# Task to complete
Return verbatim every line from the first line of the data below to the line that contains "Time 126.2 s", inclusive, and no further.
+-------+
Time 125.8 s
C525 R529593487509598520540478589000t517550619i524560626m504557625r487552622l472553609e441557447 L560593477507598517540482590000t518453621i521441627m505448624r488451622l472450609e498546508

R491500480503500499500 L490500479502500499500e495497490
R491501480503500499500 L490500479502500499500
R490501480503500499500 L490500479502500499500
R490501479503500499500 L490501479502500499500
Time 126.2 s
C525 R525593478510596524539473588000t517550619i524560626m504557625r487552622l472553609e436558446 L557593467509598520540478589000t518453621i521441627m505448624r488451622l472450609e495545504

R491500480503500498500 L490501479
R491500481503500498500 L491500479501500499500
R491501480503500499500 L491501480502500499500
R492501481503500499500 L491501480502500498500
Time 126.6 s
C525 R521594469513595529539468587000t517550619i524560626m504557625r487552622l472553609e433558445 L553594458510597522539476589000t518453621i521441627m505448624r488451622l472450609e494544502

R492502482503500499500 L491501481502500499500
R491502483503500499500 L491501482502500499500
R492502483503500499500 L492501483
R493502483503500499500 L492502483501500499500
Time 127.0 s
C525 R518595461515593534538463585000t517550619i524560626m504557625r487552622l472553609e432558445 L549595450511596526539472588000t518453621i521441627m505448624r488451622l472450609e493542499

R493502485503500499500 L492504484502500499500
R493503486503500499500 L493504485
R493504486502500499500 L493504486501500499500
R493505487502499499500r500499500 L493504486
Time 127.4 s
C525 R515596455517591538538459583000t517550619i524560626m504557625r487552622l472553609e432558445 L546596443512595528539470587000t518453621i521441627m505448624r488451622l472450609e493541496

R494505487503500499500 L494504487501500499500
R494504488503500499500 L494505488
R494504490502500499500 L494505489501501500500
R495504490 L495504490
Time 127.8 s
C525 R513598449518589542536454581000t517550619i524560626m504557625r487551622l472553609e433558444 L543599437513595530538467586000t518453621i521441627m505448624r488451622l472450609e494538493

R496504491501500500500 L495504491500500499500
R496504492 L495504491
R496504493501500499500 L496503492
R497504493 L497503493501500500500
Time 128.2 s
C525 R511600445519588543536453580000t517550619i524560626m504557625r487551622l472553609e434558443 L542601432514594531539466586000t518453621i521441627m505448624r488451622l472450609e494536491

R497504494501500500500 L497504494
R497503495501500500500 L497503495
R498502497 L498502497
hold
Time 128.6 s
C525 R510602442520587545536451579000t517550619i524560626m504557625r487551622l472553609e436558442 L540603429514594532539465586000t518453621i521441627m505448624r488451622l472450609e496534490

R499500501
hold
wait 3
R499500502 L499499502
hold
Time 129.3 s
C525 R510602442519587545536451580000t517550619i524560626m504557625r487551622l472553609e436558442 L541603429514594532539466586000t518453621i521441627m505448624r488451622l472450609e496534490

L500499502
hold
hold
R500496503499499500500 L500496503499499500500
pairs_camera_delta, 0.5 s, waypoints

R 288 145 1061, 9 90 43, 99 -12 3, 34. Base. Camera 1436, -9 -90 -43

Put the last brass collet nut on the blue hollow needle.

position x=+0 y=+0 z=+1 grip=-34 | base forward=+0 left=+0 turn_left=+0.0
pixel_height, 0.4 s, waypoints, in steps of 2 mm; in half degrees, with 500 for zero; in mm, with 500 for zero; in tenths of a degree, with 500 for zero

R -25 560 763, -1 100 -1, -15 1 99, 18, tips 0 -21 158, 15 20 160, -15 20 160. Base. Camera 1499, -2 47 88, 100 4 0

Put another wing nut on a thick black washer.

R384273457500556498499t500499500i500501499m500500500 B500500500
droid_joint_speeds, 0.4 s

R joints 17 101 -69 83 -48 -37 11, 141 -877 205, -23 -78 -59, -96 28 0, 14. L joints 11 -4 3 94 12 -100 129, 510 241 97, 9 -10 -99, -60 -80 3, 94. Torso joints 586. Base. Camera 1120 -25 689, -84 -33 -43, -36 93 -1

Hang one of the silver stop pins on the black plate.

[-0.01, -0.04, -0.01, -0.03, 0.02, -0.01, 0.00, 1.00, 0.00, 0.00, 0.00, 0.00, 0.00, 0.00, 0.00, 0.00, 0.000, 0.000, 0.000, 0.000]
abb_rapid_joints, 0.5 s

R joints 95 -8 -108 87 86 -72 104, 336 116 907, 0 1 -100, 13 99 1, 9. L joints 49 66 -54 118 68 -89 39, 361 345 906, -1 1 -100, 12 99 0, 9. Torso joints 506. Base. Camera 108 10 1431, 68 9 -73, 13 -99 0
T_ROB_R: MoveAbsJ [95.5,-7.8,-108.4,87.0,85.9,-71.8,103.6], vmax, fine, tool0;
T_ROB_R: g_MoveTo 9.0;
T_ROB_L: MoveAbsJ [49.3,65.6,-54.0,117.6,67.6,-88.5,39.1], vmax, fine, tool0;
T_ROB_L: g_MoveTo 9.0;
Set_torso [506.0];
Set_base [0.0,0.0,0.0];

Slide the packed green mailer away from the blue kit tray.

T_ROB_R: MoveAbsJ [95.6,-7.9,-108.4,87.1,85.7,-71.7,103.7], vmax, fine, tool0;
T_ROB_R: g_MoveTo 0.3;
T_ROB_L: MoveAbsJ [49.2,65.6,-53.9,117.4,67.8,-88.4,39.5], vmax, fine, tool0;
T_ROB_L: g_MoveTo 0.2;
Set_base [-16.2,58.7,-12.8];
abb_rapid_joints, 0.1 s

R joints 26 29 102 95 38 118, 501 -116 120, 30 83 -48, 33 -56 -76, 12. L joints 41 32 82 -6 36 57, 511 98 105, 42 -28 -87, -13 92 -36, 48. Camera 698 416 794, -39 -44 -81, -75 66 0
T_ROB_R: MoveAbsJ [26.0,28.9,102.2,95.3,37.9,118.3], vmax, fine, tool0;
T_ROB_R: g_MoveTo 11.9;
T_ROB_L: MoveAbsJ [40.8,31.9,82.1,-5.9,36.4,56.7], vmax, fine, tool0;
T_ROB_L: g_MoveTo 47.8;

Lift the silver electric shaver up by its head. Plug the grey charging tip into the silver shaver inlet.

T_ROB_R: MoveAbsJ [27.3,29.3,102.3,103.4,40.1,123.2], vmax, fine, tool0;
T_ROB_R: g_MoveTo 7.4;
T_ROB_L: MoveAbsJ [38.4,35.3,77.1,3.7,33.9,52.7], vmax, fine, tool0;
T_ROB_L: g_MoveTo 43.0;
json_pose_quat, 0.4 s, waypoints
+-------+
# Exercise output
Time 125.8 s
C525 R529593487509598520540478589000t517550619i524560626m504557625r487552622l472553609e441557447 L560593477507598517540482590000t518453621i521441627m505448624r488451622l472450609e498546508

R491500480503500499500 L490500479502500499500e495497490
R491501480503500499500 L490500479502500499500
R490501480503500499500 L490500479502500499500
R490501479503500499500 L490501479502500499500
Time 126.2 s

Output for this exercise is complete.